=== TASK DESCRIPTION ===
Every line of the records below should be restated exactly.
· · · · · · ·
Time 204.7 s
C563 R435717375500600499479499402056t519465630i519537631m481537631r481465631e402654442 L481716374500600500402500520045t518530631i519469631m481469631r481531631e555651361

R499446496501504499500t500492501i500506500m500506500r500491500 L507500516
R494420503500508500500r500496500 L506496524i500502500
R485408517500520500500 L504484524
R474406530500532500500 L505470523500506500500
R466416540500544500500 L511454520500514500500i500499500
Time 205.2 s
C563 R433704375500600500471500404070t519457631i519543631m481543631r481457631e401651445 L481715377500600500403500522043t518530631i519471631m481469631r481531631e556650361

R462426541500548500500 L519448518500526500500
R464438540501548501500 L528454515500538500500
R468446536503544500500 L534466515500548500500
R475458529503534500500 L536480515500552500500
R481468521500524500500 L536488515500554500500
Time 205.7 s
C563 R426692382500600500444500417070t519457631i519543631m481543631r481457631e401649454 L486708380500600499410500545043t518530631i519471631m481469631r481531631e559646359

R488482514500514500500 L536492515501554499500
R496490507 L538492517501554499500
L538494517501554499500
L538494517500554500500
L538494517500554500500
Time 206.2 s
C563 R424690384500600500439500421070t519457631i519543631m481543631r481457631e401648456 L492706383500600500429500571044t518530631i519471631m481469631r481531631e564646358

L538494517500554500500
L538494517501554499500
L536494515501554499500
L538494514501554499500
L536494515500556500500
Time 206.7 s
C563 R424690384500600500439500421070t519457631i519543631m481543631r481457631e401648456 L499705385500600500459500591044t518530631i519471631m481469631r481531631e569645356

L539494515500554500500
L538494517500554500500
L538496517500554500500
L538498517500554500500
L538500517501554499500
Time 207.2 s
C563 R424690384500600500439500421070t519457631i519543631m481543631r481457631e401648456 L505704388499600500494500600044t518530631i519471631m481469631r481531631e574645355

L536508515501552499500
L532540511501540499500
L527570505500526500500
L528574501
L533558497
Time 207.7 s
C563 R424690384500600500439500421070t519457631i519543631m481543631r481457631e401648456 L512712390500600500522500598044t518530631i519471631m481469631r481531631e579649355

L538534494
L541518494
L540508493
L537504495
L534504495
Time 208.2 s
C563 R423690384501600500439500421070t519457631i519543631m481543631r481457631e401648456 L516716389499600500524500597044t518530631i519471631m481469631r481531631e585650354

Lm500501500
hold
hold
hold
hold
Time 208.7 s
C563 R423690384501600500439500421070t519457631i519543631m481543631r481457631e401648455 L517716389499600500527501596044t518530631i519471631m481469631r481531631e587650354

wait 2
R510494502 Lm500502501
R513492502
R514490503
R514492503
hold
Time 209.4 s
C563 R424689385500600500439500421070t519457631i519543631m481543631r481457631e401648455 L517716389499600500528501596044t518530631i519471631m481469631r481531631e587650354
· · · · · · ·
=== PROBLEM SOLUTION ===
Time 204.7 s
C563 R435717375500600499479499402056t519465630i519537631m481537631r481465631e402654442 L481716374500600500402500520045t518530631i519469631m481469631r481531631e555651361

R499446496501504499500t500492501i500506500m500506500r500491500 L507500516
R494420503500508500500r500496500 L506496524i500502500
R485408517500520500500 L504484524
R474406530500532500500 L505470523500506500500
R466416540500544500500 L511454520500514500500i500499500
Time 205.2 s
C563 R433704375500600500471500404070t519457631i519543631m481543631r481457631e401651445 L481715377500600500403500522043t518530631i519471631m481469631r481531631e556650361

R462426541500548500500 L519448518500526500500
R464438540501548501500 L528454515500538500500
R468446536503544500500 L534466515500548500500
R475458529503534500500 L536480515500552500500
R481468521500524500500 L536488515500554500500
Time 205.7 s
C563 R426692382500600500444500417070t519457631i519543631m481543631r481457631e401649454 L486708380500600499410500545043t518530631i519471631m481469631r481531631e559646359

R488482514500514500500 L536492515501554499500
R496490507 L538492517501554499500
L538494517501554499500
L538494517500554500500
L538494517500554500500
Time 206.2 s
C563 R424690384500600500439500421070t519457631i519543631m481543631r481457631e401648456 L492706383500600500429500571044t518530631i519471631m481469631r481531631e564646358

L538494517500554500500
L538494517501554499500
L536494515501554499500
L538494514501554499500
L536494515500556500500
Time 206.7 s
C563 R424690384500600500439500421070t519457631i519543631m481543631r481457631e401648456 L499705385500600500459500591044t518530631i519471631m481469631r481531631e569645356

L539494515500554500500
L538494517500554500500
L538496517500554500500
L538498517500554500500
L538500517501554499500
Time 207.2 s
C563 R424690384500600500439500421070t519457631i519543631m481543631r481457631e401648456 L505704388499600500494500600044t518530631i519471631m481469631r481531631e574645355

L536508515501552499500
L532540511501540499500
L527570505500526500500
L528574501
L533558497
Time 207.7 s
C563 R424690384500600500439500421070t519457631i519543631m481543631r481457631e401648456 L512712390500600500522500598044t518530631i519471631m481469631r481531631e579649355

L538534494
L541518494
L540508493
L537504495
L534504495
Time 208.2 s
C563 R423690384501600500439500421070t519457631i519543631m481543631r481457631e401648456 L516716389499600500524500597044t518530631i519471631m481469631r481531631e585650354

Lm500501500
hold
hold
hold
hold
Time 208.7 s
C563 R423690384501600500439500421070t519457631i519543631m481543631r481457631e401648455 L517716389499600500527501596044t518530631i519471631m481469631r481531631e587650354

wait 2
R510494502 Lm500502501
R513492502
R514490503
R514492503
hold
Time 209.4 s
C563 R424689385500600500439500421070t519457631i519543631m481543631r481457631e401648455 L517716389499600500528501596044t518530631i519471631m481469631r481531631e587650354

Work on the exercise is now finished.